Warnings and Precautions
- Coagulopathy: May result in bleeding, death. Monitor anticoagulant response (e.g., INR) and adjust anticoagulant dose accordingly.
- Diarrhea: May be severe. Interrupt Xeloda treatment immediately until diarrhea resolves or decreases to grade 1. Recommend standard antidiarrheal treatments.
- Cardiotoxicity: Common in patients with a prior history of coronary artery disease.
- Increased risk of severe or fatal adverse reactions in patients with low or absent Dihydropyrimidine Dehydrogenase Deficiency (DPD) activity: Withhold or permanently discontinue Xeloda in patients with evidence of acute early-onset or unusually severe toxicity, which may indicate near complete or total absence of DPD activity. No Xeloda dose has been proven safe in patients with absent DPD activity.
- Dehydration and Renal Failure: Interrupt Xeloda treatment until dehydration is corrected. Potential risk of acute renal failure secondary to dehydration. Monitor and correct dehydration..
- Embryo-Fetal Toxicity: Can cause fetal harm. Advise females of reproductive potential of the potential risk to a fetus and to use effective contraception.
- Mucocutaneous and Dermatologic Toxicity: Severe mucocutaneous reactions, such as Steven-Johnson Syndrome (SJS) and Toxic Epidermal Necrolysis (TEN), have been reported. Xeloda should be permanently discontinued in patients who experience a severe mucocutaneous reaction during treatment. Xeloda may induce hand-and-foot syndrome. Persistent or severe hand-and-foot syndrome can lead to loss of fingerprints which could impact patient identification. Interrupt Xeloda treatment until the hand-and-foot syndrome event resolves or decreases in intensity.
- Hyperbilirubinemia: Interrupt Xeloda treatment immediately until the hyperbilirubinemia resolves or decreases in intensity.
- Hematologic: Do not treat patients with neutrophil counts <1.5 x 109/L or thrombocyte counts <100 x 109/L. If grade 3-4 neutropenia or thrombocytopenia occurs, stop therapy until condition resolves.

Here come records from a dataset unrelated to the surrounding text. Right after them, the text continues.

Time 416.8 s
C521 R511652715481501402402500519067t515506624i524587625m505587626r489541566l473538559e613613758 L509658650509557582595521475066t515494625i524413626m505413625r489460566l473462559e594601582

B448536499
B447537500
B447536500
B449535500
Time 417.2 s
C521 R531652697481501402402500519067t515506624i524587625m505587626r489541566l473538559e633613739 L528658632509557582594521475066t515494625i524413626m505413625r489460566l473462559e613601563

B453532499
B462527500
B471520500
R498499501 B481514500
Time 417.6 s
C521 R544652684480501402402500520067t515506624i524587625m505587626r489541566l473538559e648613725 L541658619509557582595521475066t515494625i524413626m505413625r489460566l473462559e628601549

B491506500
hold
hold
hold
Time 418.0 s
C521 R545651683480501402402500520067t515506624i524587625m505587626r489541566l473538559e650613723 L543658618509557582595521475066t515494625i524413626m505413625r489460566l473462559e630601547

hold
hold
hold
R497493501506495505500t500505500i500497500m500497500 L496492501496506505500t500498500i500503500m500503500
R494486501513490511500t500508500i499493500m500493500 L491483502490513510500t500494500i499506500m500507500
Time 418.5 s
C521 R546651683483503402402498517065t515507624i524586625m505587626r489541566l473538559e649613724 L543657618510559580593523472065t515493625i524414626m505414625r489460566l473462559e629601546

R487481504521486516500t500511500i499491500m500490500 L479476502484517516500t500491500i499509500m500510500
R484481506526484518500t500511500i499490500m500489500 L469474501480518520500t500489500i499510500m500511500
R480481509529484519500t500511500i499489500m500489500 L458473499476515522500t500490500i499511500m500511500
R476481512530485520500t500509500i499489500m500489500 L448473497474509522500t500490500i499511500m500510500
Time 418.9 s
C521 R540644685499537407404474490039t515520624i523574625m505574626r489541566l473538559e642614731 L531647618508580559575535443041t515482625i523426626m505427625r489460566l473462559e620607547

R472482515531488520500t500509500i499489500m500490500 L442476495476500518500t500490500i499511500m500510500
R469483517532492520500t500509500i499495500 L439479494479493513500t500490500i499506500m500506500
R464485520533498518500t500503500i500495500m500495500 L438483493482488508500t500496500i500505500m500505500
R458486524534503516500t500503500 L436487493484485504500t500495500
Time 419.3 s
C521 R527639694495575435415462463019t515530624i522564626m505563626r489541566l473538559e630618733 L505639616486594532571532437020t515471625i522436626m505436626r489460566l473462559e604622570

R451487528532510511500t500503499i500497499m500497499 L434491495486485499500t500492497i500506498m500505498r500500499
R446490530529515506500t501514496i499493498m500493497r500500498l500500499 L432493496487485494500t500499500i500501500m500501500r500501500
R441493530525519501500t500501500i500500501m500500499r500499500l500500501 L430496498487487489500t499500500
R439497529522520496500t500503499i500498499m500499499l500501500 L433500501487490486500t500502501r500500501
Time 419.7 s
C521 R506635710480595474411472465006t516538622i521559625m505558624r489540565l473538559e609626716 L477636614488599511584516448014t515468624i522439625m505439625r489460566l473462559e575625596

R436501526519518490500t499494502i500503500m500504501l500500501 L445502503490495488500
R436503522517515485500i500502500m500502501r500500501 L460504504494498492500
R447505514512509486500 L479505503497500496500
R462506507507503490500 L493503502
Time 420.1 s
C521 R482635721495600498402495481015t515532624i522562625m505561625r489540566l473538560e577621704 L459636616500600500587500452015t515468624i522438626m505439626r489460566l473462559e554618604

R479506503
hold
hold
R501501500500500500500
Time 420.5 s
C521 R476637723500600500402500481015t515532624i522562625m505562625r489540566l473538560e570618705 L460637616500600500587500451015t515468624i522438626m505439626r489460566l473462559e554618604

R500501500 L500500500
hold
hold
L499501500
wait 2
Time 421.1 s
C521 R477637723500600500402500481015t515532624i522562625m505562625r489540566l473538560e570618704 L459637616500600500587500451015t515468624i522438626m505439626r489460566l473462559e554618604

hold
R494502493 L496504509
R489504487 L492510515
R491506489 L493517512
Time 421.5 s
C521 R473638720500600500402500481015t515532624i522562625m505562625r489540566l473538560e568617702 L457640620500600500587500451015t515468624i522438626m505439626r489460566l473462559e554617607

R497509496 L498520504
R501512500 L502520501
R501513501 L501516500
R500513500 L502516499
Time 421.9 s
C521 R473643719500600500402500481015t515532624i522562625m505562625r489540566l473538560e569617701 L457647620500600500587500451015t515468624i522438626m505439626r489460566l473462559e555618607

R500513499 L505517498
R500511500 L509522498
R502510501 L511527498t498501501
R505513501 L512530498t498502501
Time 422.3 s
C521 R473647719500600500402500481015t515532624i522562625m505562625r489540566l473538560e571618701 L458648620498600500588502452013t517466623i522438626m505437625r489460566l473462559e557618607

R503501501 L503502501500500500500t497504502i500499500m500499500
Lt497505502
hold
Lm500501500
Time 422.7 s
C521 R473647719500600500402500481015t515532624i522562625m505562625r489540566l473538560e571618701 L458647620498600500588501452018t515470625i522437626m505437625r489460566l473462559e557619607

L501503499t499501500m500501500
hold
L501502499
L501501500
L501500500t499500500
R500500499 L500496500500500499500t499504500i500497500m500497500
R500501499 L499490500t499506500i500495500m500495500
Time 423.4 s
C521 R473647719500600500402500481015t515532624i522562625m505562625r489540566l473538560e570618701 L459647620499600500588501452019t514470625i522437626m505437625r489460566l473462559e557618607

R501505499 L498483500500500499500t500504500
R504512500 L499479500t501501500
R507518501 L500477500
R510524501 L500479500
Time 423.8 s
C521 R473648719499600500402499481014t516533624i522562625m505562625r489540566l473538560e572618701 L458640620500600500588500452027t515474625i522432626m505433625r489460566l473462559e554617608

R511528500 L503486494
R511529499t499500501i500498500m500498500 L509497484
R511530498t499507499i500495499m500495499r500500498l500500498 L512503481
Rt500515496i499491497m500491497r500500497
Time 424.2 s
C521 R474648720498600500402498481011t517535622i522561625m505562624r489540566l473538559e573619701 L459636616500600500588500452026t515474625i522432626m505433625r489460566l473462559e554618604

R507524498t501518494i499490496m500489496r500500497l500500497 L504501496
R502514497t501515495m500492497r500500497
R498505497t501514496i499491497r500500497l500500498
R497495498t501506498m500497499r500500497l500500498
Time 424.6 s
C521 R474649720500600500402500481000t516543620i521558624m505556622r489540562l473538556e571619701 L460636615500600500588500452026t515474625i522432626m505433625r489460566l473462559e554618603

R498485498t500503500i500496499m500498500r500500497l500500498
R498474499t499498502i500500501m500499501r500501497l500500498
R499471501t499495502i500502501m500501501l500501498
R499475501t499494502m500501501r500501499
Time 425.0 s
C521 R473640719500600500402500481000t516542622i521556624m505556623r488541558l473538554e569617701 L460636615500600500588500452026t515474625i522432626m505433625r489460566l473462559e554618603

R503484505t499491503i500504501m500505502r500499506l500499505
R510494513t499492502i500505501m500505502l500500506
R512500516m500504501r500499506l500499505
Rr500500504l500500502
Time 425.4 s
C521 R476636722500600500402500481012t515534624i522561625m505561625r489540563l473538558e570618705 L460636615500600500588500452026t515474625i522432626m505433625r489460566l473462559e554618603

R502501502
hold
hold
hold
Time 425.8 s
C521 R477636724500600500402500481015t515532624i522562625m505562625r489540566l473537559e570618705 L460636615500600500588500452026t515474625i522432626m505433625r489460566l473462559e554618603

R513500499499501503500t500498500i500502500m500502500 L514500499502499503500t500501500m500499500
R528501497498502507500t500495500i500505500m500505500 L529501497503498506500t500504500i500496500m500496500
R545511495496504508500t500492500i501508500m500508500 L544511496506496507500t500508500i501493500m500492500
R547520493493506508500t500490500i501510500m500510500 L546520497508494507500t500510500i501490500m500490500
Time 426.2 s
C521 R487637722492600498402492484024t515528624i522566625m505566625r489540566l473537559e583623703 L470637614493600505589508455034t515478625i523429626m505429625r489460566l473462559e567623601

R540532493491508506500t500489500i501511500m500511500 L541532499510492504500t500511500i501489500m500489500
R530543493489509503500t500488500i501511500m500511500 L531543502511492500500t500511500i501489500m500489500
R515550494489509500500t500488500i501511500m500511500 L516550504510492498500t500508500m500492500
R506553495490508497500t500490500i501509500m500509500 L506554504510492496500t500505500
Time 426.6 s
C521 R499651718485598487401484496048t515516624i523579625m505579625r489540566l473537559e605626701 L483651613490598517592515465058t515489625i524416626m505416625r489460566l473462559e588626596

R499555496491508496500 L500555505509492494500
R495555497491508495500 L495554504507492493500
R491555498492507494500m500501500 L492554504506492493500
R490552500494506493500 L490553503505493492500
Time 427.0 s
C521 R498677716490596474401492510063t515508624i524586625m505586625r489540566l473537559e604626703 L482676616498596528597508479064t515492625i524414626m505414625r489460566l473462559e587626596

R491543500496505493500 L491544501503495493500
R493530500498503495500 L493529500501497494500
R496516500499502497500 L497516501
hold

The most common adverse reactions (≥30%) with Xeloda were diarrhea, hand-and-foot syndrome, nausea, vomiting, abdominal pain, fatigue/weakness, and hyperbilirubinemia. Other adverse reactions, including serious adverse reactions, have been reported.
Use in Specific Populations
Based on findings in animal reproduction studies and its mechanism of action, Xeloda can cause fetal harm when administered to a pregnant woman. Limited available human data are not sufficient to inform the drug-associated risk during pregnancy. Apprise pregnant women of the potential risk to a fetus.
Advise females not to breastfeed during treatment with Xeloda and for 2 weeks after the last dose.
Females and Males of Reproductive Potential
Pregnancy testing is recommended for females of reproductive potential prior to initiating Xeloda.
Xeloda can cause fetal harm when administered to a pregnant woman. Advise females of reproductive potential to use effective contraception during treatment and for 6 months following the final dose of Xeloda.
Advise male patients with female partners of reproductive potential to use effective contraception during treatment and for 3 months following the last dose of Xeloda.
Based on animal studies, Xeloda may impair fertility in females and males of reproductive potential.
The safety and effectiveness of Xeloda in pediatric patients have not been established.
Physicians should pay particular attention to monitoring the adverse effects of Xeloda in the elderly.
Exercise caution when patients with mild to moderate hepatic dysfunction due to liver metastases are treated with Xeloda. The effect of severe hepatic dysfunction on Xeloda is not known.
Patients with moderate (creatinine clearance = 30 to 50 mL/min) and severe (creatinine clearance <30 mL/min) renal impairment showed higher exposure to capecitabine, 5-DFUR, and FBAL than in those with normal renal function.